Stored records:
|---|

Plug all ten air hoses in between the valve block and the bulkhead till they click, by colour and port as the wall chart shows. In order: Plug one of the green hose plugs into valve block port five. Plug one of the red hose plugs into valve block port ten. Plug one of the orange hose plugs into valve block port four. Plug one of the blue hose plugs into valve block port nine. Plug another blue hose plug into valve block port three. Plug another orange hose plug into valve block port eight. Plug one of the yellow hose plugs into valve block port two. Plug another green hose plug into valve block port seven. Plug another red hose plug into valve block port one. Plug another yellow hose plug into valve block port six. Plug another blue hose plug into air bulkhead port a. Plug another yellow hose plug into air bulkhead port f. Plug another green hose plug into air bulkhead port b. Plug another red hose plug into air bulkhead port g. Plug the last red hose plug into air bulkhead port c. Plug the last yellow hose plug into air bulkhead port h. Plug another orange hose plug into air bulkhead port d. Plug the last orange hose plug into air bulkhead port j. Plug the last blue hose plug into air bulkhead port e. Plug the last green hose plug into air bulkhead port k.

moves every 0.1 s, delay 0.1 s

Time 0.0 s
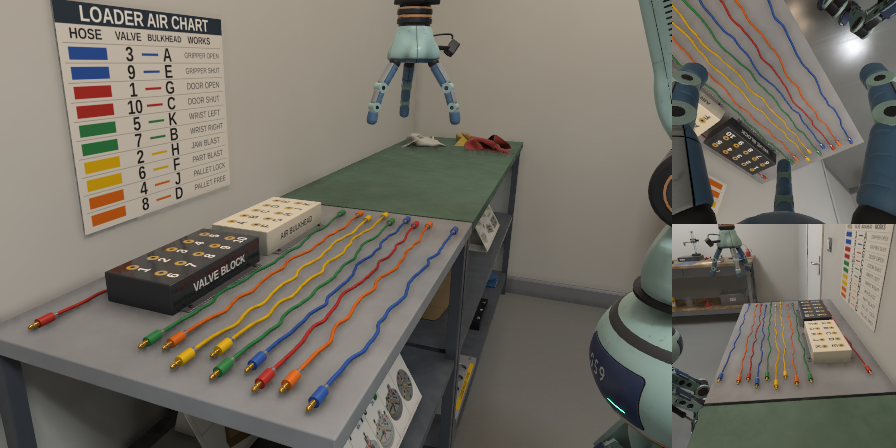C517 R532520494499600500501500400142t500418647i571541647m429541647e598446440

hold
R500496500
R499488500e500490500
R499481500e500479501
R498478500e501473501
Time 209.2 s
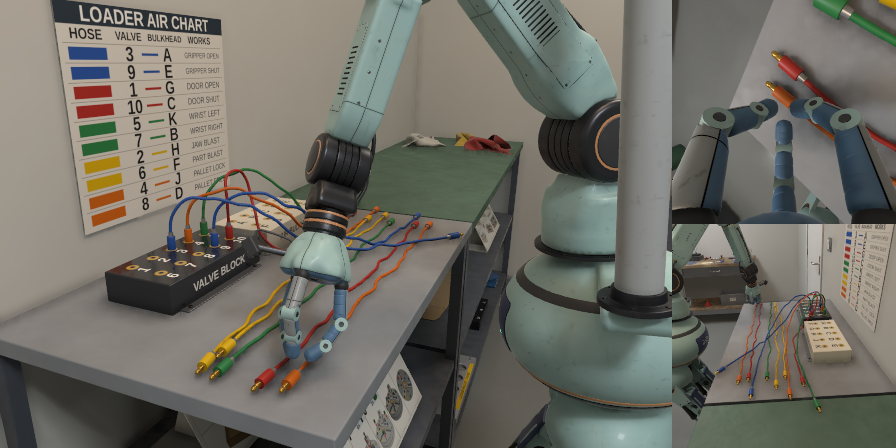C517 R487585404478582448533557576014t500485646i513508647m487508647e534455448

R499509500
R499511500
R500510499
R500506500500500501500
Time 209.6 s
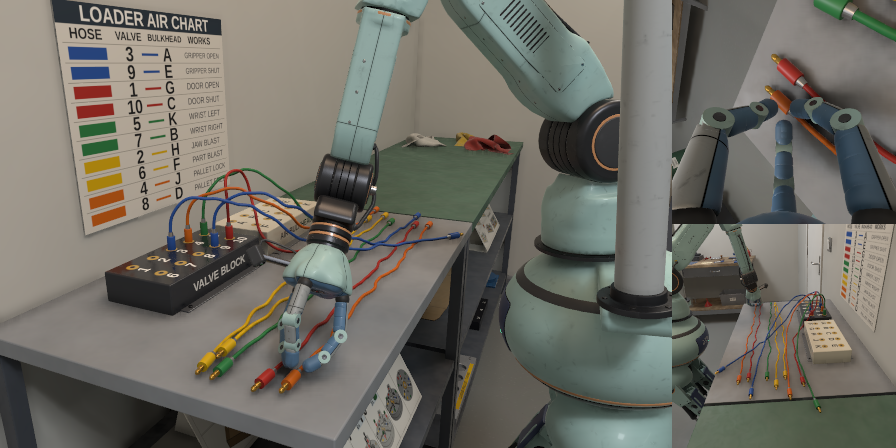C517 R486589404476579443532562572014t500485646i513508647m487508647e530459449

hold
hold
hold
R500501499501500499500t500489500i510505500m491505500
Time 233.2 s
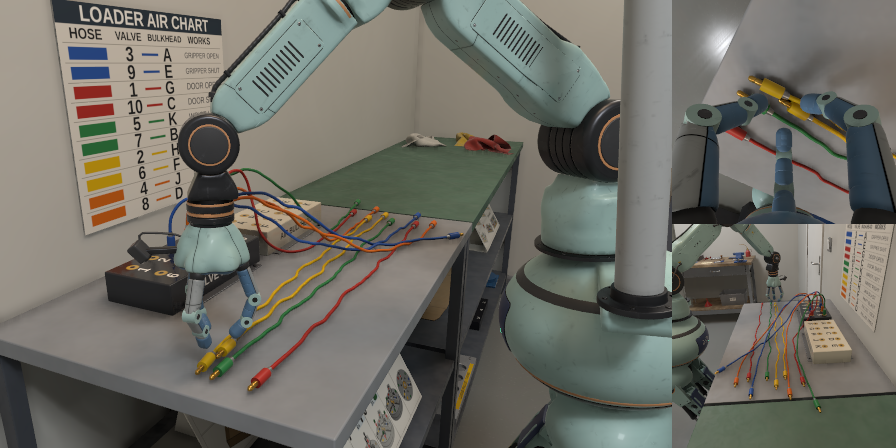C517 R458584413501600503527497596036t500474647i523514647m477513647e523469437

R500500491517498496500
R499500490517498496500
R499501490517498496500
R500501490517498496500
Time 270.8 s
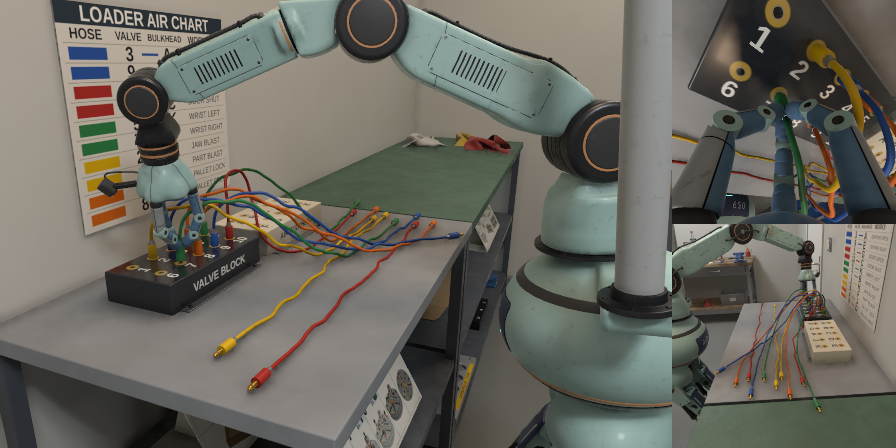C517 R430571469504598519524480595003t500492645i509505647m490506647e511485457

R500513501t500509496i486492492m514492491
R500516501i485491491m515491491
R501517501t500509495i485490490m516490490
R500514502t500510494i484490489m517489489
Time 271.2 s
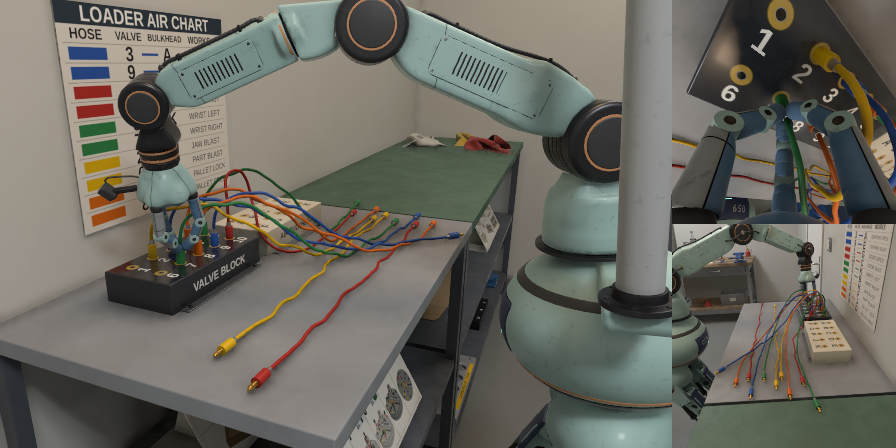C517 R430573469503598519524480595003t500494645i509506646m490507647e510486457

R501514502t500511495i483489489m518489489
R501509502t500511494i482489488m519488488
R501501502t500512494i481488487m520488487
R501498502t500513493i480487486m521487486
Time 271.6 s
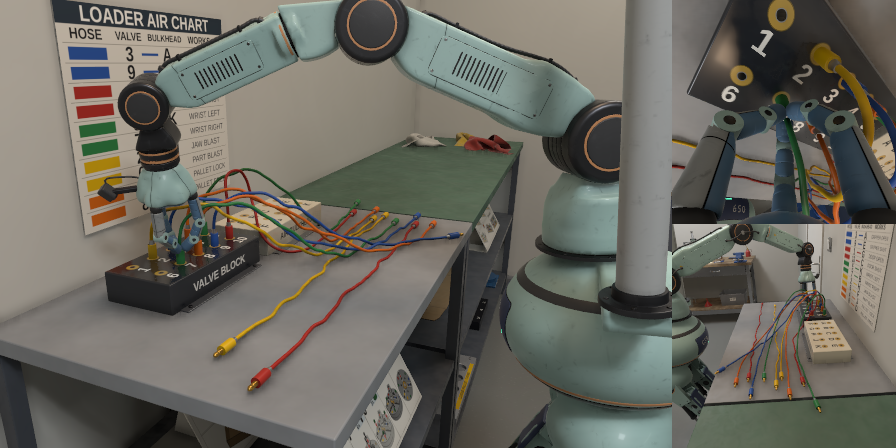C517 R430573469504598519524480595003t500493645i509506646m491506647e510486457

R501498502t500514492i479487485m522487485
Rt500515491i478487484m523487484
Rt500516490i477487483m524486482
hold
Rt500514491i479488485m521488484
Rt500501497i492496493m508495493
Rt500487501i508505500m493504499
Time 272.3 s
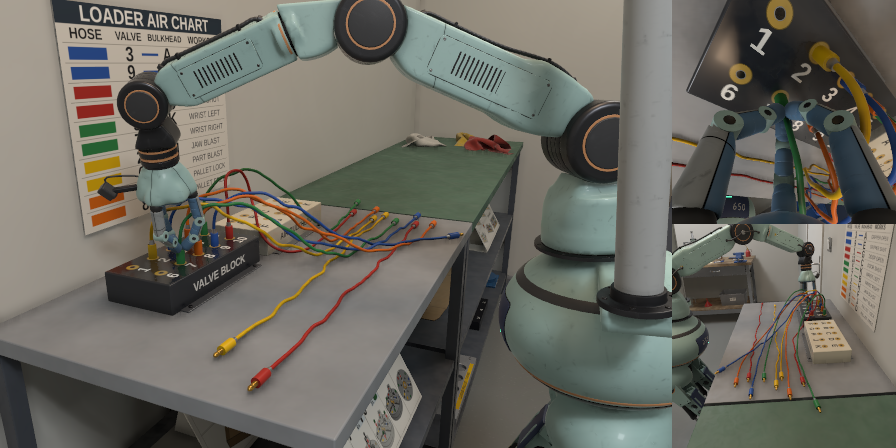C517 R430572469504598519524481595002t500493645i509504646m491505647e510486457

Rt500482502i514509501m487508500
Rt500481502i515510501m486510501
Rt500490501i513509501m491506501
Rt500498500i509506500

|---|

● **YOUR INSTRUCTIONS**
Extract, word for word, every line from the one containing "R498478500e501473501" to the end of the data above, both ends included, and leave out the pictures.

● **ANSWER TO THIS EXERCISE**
R498478500e501473501
Time 209.2 s
C517 R487585404478582448533557576014t500485646i513508647m487508647e534455448

R499509500
R499511500
R500510499
R500506500500500501500
Time 209.6 s
C517 R486589404476579443532562572014t500485646i513508647m487508647e530459449

hold
hold
hold
R500501499501500499500t500489500i510505500m491505500
Time 233.2 s
C517 R458584413501600503527497596036t500474647i523514647m477513647e523469437

R500500491517498496500
R499500490517498496500
R499501490517498496500
R500501490517498496500
Time 270.8 s
C517 R430571469504598519524480595003t500492645i509505647m490506647e511485457

R500513501t500509496i486492492m514492491
R500516501i485491491m515491491
R501517501t500509495i485490490m516490490
R500514502t500510494i484490489m517489489
Time 271.2 s
C517 R430573469503598519524480595003t500494645i509506646m490507647e510486457

R501514502t500511495i483489489m518489489
R501509502t500511494i482489488m519488488
R501501502t500512494i481488487m520488487
R501498502t500513493i480487486m521487486
Time 271.6 s
C517 R430573469504598519524480595003t500493645i509506646m491506647e510486457

R501498502t500514492i479487485m522487485
Rt500515491i478487484m523487484
Rt500516490i477487483m524486482
hold
Rt500514491i479488485m521488484
Rt500501497i492496493m508495493
Rt500487501i508505500m493504499
Time 272.3 s
C517 R430572469504598519524481595002t500493645i509504646m491505647e510486457

Rt500482502i514509501m487508500
Rt500481502i515510501m486510501
Rt500490501i513509501m491506501
Rt500498500i509506500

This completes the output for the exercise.